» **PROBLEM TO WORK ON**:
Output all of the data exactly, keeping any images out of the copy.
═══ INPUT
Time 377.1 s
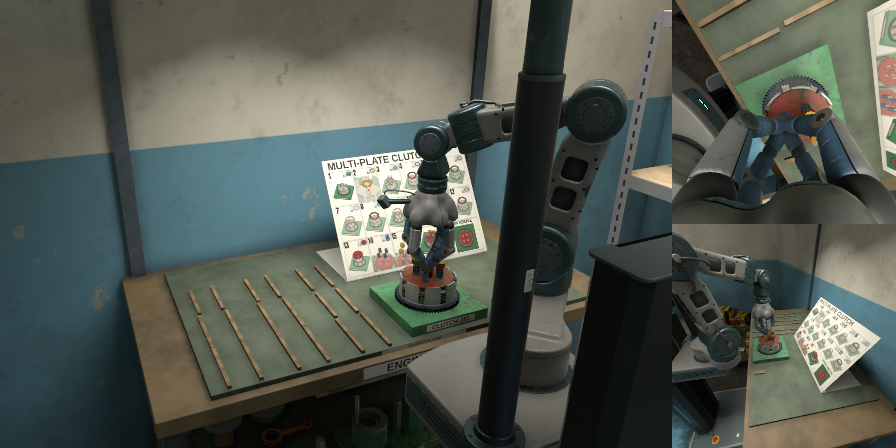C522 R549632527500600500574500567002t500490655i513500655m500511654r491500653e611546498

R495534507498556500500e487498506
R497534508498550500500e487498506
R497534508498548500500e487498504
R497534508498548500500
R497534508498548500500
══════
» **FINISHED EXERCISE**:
Time 377.1 s
C522 R549632527500600500574500567002t500490655i513500655m500511654r491500653e611546498

R495534507498556500500e487498506
R497534508498550500500e487498506
R497534508498548500500e487498504
R497534508498548500500
R497534508498548500500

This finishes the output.